Held (by Lord Parker) quashing the conviction: when one is dealing with advertisements
and circulars, unless they indeed come from manufacturers, there is business sense in
their being construed as invitations to treat and not offers for sale.

Display of goods
Case: Pharmaceutical Society of Great Britain v Boots Cash Chemist Ltd [1953]
Facts: The defendants were charged under the Pharmacy and Poisons Act 1933 (U.K.)
which provided that it was unlawful to sell certain poisons unless such sale was
supervised by a registered pharmacist. The case depended on whether a sale had occurred
in the self-service shop when a customer selected articles, which he desired to purchase
and placed them in a wire basket. Payment was to be made at the exit where a cashier
was stationed and in every case involving drugs, a pharmacist supervised the transaction
and was authorized to prevent a sale.
Held: the display was only an invitation to treat. A proposal to buy was made when the
customer placed the articles in the basket. Hence the contract of sale would only be made
at the cashiers desk. That being the principle, the shop owners had not made an unlawful
sale.
Tender

Case: Spencer v Harding (1870) LR 5 CP 561


Facts: The Defendants did not promise to sell the stock to the highest bidder for cash. The
Claimants sent a tender to the Defendants which, following the submission of all tenders,
was the highest tender. The Defendants refused to sell the stock to the Claimants.
The Defendants submitted that the circular was not intended to be a binding offer capable
of acceptance. Rather, it was merely a circular inviting others to make offers.

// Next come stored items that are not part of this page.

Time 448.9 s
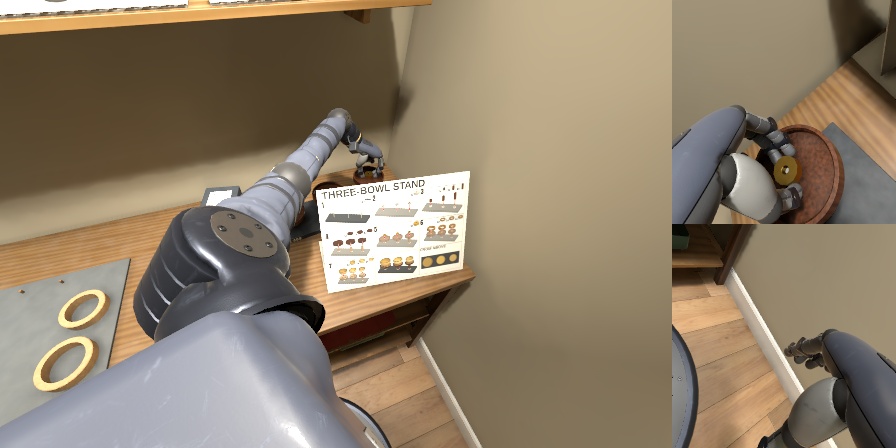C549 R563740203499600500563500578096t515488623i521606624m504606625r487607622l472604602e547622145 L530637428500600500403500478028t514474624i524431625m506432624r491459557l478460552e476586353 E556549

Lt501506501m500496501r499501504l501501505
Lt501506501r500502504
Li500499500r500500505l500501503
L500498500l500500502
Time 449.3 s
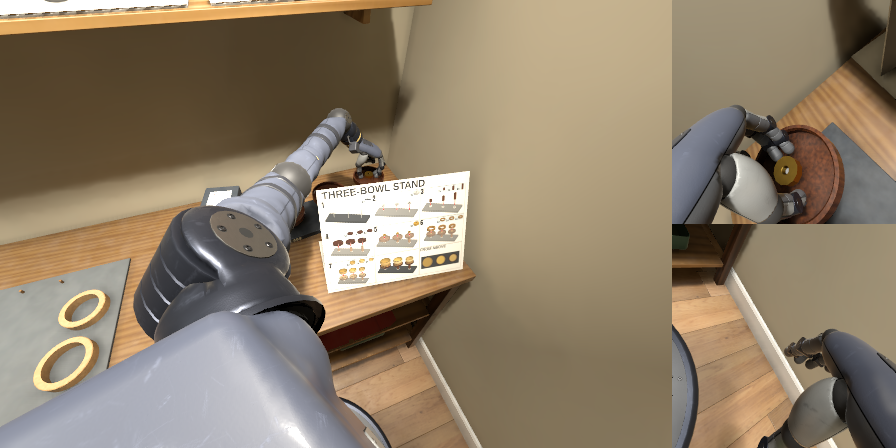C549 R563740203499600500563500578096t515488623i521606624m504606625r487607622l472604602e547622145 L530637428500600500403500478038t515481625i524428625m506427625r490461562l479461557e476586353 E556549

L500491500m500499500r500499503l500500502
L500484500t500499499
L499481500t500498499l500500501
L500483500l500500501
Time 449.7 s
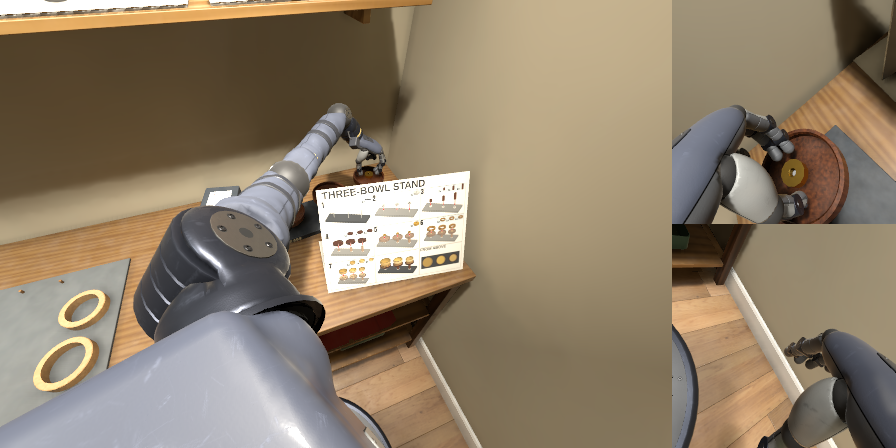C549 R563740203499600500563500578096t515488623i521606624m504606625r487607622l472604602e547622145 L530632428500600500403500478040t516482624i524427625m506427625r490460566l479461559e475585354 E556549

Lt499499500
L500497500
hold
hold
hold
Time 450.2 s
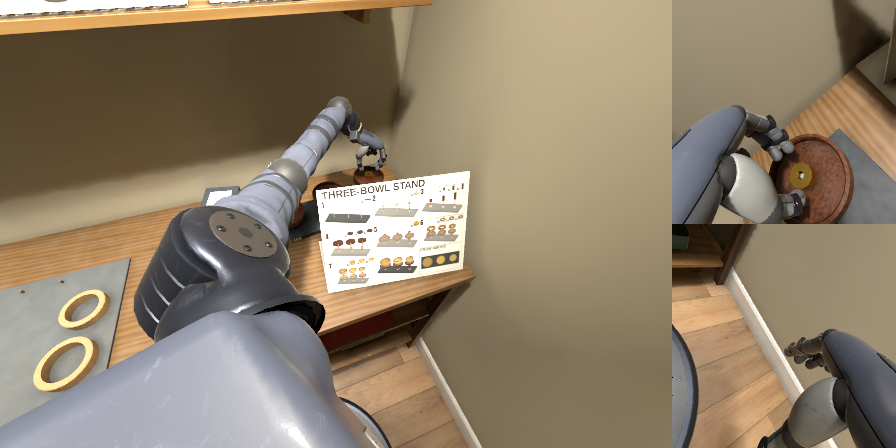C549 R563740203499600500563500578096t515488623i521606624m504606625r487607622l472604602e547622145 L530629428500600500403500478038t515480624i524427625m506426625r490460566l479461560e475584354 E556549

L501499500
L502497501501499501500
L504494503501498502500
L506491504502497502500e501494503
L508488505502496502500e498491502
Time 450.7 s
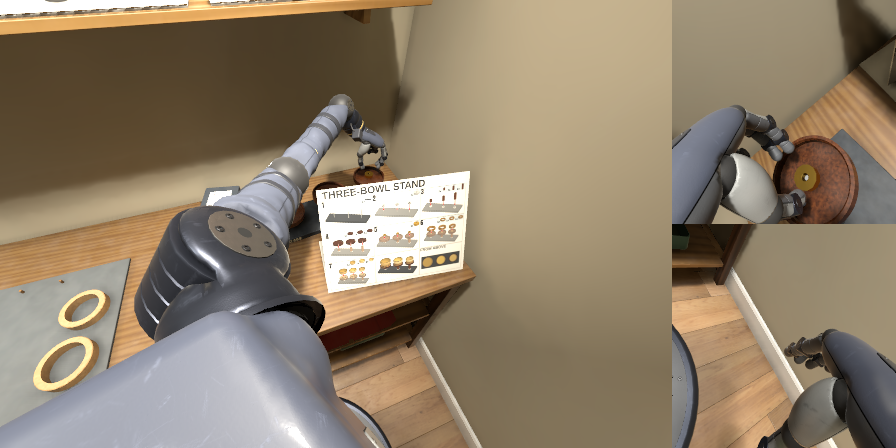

The
Claimants submitted that the circular did constitute a valid offer and that the Claimant
had, by submitting the highest tender and attending all the necessary meetings, accepted
that offer.
Held: the circular was not an offer, but merely an invitation to gather tenders, upon which
the Defendants were entitled to act. Willes, J. held that the absence of any specific
wording such as "and we undertake to sell to the highest bidder" rebutted any
presumption that the Defendants had intended to be bound by a contract and
distinguished the present circumstances from instances of reward contract offers or an
offer to the world.

Auction Sales
Case: Payne v Cave (1789) 3 TR 148
Facts: Mr Cave made the highest bid for Mr Payne's goods at an auction. But then, Mr
Cave changed his mind and he withdrew his bid before the auctioneer brought down his
hammer.
It was held that the defendant was not bound to purchase the goods. His bid amounted to
an offer which he was entitled to withdraw at any time before the auctioneer signified
acceptance by knocking down the hammer. Note: The common law rule laid down in this
case has now been codified in many countries in variations of the Sale of Goods Act, e.g.
UK 1979 s57(2).
Held: the court held that Mr Cave was entitled to withdraw his offer at any time before
the auctioneer accepted it. The auctioneer's request for bids was an invitation to treat, and
each bid constituted an offer which could be withdrawn at any time until it's accepted,
and finally, the fall of the auctioneer's hammer constituted acceptance of the highest bid.